Project progress. Development of the GVL is funded under the NeCTAR Virtual Laboratories program (available from https://nectar.org.au/virtual-laboratories-0), with the infrastructure being implemented nationally in stages: in 2012 prototype nodes are being developed at UQ and the University of Melbourne, and in 2013 and beyond these facilities will be developed at additional Research Cloud nodes around Australia and moved into production. The GVL is designed to scale to multiple locations and arbitrary cluster sizes on the Research Cloud through the CloudMan platform (Afgan et al., 2010), and will be supported by comprehensive training courses, outreach programs and end-user support for subscribers.

At this stage of development, the GVL comprises: a prototype workflow management system based on the Galaxy framework (Giardine et al., 2005), a bioinformatics toolkit (for command-line users), and a visualization service based on the UCSC Genome Browser, all implemented on the NeCTAR Research Cloud (see link above); and a developing set of tutorials and exemplar workflows targeted at common high throughput genomics tasks (see Figure 1 for an illustration).
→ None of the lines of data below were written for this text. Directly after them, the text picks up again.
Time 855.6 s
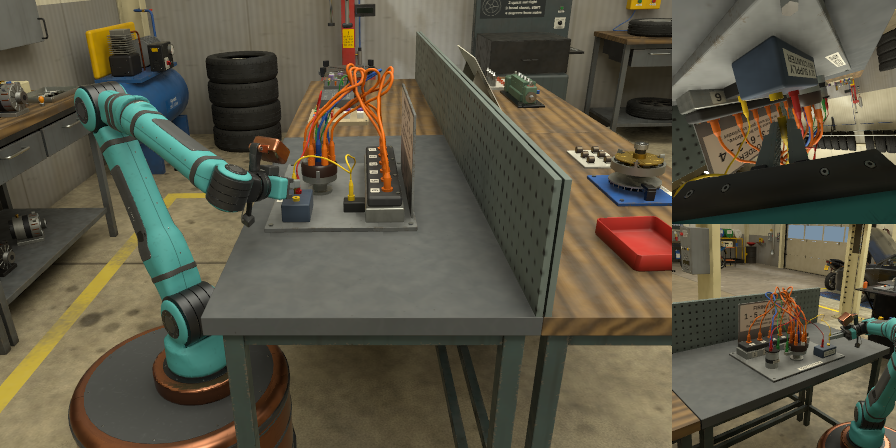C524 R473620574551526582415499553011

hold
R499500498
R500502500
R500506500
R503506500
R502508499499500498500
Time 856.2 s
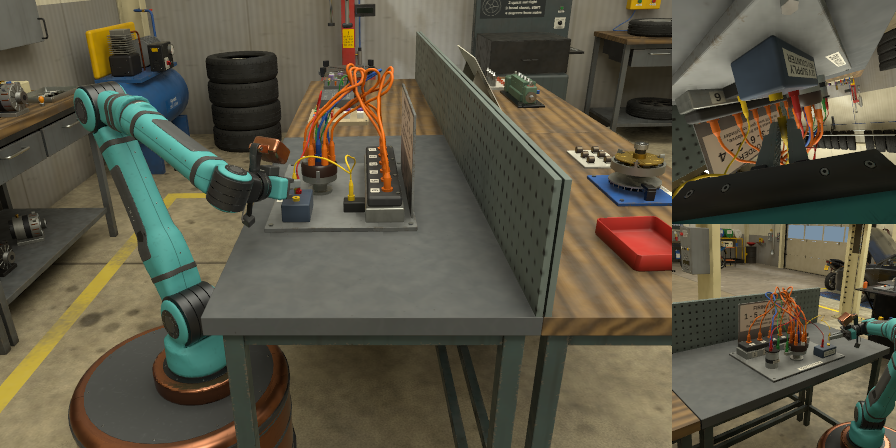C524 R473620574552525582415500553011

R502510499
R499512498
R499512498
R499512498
New GVL instances can be implemented on the Research Cloud as required, and new instances can be tailored to specific requirements of individual research groups or institutes as required.

Further development will add a number of community-advocated workflows which can be used as templates plus extensive training and education materials, genomic data visualisation systems, local copies of important national and international reference datasets, and a science collaboration framework.

Afgan E, Baker D, Coraor N, Chapman B, Nekrutenko A, Taylor J. (2010) Galaxy CloudMan: delivering cloud compute clusters. BMC Bioinformatics 11(Suppl 12): S4.

Giardine B, Riemer C, Hardison RC, Burhans R, Elnitski L, Shah P, Zhang Y, Blankenberg D, Albert I, Taylor J, Miller W, Kent WJ, Nekrutenko A. (2005) Galaxy: A platform for interactive large-scale genome analysis. Genome Research 15: 1451-1455.

Kent WJ, Sugnet CW, Furey TS, Roskin KM, Pringle TH, Zahler AM, Haussler D. (2002) The human genome browser at UCSC. Genome Research 12: 996-1006.

Nicol JW, Helt GA, Blanchard SG Jr, Raja A, Loraine AE. (2009) The Integrated Genome Browser: free software for distribution and exploration of genome-scale datasets. Bioinformatics 25: 2730-2731.

Reich M, Liefeld T, Gould J, Lerner J, Tamayo P, Mesirov JP. (2006) GenePattern 2.0. Nature Genetics 38: 500-501.